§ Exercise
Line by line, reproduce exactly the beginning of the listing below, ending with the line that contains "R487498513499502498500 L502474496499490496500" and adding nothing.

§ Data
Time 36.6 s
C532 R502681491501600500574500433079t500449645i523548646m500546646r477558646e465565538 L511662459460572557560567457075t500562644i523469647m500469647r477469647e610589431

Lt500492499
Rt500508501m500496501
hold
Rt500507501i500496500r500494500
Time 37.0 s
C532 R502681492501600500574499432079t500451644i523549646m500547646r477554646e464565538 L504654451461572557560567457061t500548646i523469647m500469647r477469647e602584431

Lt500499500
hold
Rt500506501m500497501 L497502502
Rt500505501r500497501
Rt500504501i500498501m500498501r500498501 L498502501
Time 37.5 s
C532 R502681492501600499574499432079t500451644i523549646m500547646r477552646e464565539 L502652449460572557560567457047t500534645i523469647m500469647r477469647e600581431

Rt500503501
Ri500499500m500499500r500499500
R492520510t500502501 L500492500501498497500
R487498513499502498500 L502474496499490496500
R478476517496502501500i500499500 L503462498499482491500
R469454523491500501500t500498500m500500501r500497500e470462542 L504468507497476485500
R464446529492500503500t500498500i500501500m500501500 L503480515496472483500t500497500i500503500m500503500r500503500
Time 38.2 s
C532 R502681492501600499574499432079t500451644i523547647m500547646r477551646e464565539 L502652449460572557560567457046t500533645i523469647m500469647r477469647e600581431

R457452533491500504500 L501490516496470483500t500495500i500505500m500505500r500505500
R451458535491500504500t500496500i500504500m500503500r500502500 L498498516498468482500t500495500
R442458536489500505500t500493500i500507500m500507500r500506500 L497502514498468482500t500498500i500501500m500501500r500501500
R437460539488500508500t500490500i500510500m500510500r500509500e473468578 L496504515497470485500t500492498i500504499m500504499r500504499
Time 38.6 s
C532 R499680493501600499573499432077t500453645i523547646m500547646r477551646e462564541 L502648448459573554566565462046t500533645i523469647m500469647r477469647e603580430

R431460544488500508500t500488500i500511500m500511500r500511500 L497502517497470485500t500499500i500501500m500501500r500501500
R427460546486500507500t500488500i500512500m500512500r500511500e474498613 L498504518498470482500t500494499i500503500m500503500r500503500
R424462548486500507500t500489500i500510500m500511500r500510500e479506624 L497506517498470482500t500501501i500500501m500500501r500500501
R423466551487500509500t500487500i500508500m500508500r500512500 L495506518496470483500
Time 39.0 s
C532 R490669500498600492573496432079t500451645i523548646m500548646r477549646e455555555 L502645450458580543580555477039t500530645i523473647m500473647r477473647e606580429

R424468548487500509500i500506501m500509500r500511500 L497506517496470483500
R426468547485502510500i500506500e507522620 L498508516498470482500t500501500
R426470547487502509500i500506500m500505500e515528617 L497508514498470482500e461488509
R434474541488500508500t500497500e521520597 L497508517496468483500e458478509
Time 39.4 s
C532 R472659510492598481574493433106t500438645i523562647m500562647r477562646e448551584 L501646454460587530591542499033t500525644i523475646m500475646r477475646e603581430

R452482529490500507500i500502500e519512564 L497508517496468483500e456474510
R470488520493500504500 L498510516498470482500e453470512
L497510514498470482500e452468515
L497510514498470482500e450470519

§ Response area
Time 36.6 s
C532 R502681491501600500574500433079t500449645i523548646m500546646r477558646e465565538 L511662459460572557560567457075t500562644i523469647m500469647r477469647e610589431

Lt500492499
Rt500508501m500496501
hold
Rt500507501i500496500r500494500
Time 37.0 s
C532 R502681492501600500574499432079t500451644i523549646m500547646r477554646e464565538 L504654451461572557560567457061t500548646i523469647m500469647r477469647e602584431

Lt500499500
hold
Rt500506501m500497501 L497502502
Rt500505501r500497501
Rt500504501i500498501m500498501r500498501 L498502501
Time 37.5 s
C532 R502681492501600499574499432079t500451644i523549646m500547646r477552646e464565539 L502652449460572557560567457047t500534645i523469647m500469647r477469647e600581431

Rt500503501
Ri500499500m500499500r500499500
R492520510t500502501 L500492500501498497500
R487498513499502498500 L502474496499490496500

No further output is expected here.